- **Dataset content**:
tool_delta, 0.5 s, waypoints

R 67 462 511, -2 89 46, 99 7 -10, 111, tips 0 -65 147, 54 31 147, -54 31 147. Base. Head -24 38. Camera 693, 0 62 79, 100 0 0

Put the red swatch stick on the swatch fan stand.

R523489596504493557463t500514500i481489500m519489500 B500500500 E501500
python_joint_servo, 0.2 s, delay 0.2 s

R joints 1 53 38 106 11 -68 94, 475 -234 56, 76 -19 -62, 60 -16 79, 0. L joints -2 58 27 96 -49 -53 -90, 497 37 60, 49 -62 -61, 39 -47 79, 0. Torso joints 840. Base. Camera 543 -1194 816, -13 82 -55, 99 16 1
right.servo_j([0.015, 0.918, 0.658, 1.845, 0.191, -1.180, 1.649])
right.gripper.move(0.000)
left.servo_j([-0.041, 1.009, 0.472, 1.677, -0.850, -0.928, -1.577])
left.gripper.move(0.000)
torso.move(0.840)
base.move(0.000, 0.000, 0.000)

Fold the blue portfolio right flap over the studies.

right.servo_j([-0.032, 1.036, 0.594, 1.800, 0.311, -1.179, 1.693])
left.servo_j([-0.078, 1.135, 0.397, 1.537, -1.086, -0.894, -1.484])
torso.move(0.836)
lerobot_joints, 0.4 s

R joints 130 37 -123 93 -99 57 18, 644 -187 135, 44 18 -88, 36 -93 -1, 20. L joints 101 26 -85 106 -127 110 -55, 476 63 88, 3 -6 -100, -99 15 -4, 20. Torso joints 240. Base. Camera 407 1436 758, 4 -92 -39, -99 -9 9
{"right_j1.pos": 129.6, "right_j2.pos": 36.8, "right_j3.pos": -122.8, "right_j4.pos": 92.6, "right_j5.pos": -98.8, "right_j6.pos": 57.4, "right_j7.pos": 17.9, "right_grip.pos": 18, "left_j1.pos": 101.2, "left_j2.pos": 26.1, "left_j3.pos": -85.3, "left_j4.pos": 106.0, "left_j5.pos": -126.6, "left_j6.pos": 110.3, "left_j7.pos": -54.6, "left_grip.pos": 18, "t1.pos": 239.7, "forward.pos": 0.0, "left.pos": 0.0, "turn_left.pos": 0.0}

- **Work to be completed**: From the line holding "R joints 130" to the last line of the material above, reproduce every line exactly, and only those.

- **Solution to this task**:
R joints 130 37 -123 93 -99 57 18, 644 -187 135, 44 18 -88, 36 -93 -1, 20. L joints 101 26 -85 106 -127 110 -55, 476 63 88, 3 -6 -100, -99 15 -4, 20. Torso joints 240. Base. Camera 407 1436 758, 4 -92 -39, -99 -9 9
{"right_j1.pos": 129.6, "right_j2.pos": 36.8, "right_j3.pos": -122.8, "right_j4.pos": 92.6, "right_j5.pos": -98.8, "right_j6.pos": 57.4, "right_j7.pos": 17.9, "right_grip.pos": 18, "left_j1.pos": 101.2, "left_j2.pos": 26.1, "left_j3.pos": -85.3, "left_j4.pos": 106.0, "left_j5.pos": -126.6, "left_j6.pos": 110.3, "left_j7.pos": -54.6, "left_grip.pos": 18, "t1.pos": 239.7, "forward.pos": 0.0, "left.pos": 0.0, "turn_left.pos": 0.0}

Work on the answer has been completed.